Mrs. Prency burst out laughing. The young woman saw the blunder she had committed, and continued, quickly,—
"I mean that I wish he had never got out again. The idea of a fellow like that coming back to this town and talking and working on people's sympathies in such a way as to carry intelligent people right off their feet! Here you and father have been talking about him at the table almost every day for a long time!"
"Well, daughter, you seemed interested in everything we said, and thought he might do a great deal of good if he were sincere and remained true to his professions."
"Great deal of good? Yes; but, of course, I supposed he'd do it among his own set of people. I had no idea that he was going to invade the upper classes of society and make a guy out of the very young man that—"

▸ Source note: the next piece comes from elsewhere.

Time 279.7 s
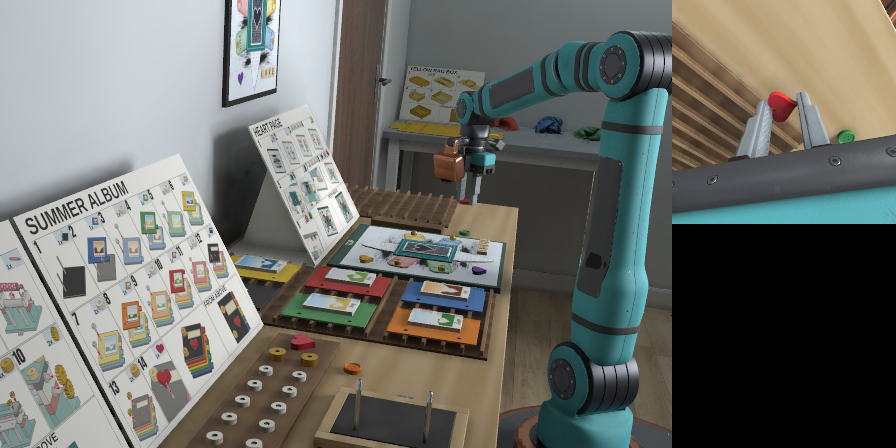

Then Eleanor burst into tears.
"My dear child," said the mother, "you are making altogether too much of very little. Of course, it's impossible that everybody in the town sha'n't be surprised at the sudden change that has come over Mr. Bartram, but it ought to comfort you to know that all the better people in the town are very glad to learn of it, and that his example is making them very much ashamed of themselves, and that, instead of the meetings being conducted almost entirely by him and Sam Kimper, hereafter—"
"Him and Sam Kimper! Mother! the idea of mentioning the two persons in the same day!—in the same breath! How can you?"

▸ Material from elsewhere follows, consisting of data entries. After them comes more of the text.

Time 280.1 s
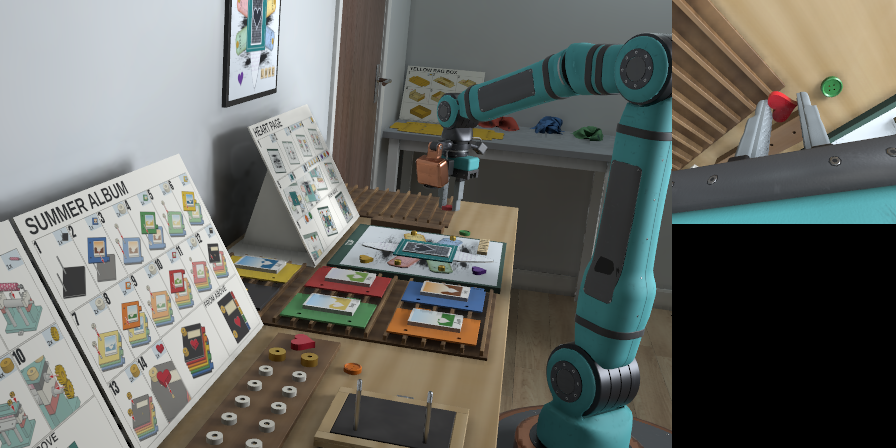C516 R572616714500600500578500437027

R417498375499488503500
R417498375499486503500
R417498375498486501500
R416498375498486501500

"Well, dear, they will no longer manage the meetings by themselves, but a number of the older citizens, who have generally held aloof from such affairs, have resolved that it is time for them to do something, so Reynolds will very soon be a less prominent figure, and I trust you will hear less about him. But don't—I beg of you, don't visit your displeasure on that poor girl. You can't imagine that she had anything to do with her father's conversion, can you, still less with that of Mr. Bartram? Now, do dry your eyes and try to come back to your work and be cheerful. If you can't do more, you at least can be human. Don't disgrace your parentage, my dear. She has not even done that as yet."
Then Mrs. Prency returned to the sewing-room and chatted a little while with the new seamstress about the work in hand. Eleanor joined them in a few moments, and the mental condition of the atmosphere became somewhat less cloudy than before, when suddenly a stupid servant, who had only just been engaged and did not entirely know the ways of the house, ushered directly into the sewing-room Mr. Reynolds Bartram.
Eleanor sprang to her feet, spreading dress-goods, and needles, and spools of silk, and thread, and scissors, and thimbles, all over the floor. Jane looked up timidly for an instant, and bent her head lower over her work. But Mrs. Prency received him as graciously as if she were the Queen of England sitting upon her throne, with her royal robes upon her.